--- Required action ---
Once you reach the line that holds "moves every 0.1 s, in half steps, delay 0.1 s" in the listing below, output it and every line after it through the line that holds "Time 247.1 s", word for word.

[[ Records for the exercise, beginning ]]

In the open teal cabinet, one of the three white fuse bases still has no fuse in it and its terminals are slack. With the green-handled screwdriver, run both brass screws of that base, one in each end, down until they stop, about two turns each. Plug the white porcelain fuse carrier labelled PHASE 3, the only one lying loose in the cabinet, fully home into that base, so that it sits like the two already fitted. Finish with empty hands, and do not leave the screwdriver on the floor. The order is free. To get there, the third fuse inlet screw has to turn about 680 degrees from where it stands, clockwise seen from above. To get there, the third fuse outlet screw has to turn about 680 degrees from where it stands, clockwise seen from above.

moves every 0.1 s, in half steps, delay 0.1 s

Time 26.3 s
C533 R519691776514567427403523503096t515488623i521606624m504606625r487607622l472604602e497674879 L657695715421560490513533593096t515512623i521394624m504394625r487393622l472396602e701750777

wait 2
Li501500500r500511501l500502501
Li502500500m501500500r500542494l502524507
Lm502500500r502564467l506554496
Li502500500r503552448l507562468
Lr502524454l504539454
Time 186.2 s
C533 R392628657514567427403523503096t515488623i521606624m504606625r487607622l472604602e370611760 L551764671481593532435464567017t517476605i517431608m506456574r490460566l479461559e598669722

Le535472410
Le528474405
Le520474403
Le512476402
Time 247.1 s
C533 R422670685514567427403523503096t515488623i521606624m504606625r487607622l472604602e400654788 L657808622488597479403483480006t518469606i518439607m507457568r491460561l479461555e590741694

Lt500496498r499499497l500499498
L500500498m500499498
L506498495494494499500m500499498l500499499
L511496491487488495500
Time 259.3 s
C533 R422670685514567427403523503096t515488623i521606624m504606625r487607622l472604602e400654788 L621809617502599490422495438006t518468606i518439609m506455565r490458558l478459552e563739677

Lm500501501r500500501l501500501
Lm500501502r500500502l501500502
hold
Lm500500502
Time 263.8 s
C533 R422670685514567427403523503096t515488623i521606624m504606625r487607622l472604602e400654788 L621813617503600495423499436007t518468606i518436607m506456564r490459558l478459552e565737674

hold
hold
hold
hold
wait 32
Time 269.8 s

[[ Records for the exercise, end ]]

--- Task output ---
moves every 0.1 s, in half steps, delay 0.1 s

Time 26.3 s
C533 R519691776514567427403523503096t515488623i521606624m504606625r487607622l472604602e497674879 L657695715421560490513533593096t515512623i521394624m504394625r487393622l472396602e701750777

wait 2
Li501500500r500511501l500502501
Li502500500m501500500r500542494l502524507
Lm502500500r502564467l506554496
Li502500500r503552448l507562468
Lr502524454l504539454
Time 186.2 s
C533 R392628657514567427403523503096t515488623i521606624m504606625r487607622l472604602e370611760 L551764671481593532435464567017t517476605i517431608m506456574r490460566l479461559e598669722

Le535472410
Le528474405
Le520474403
Le512476402
Time 247.1 s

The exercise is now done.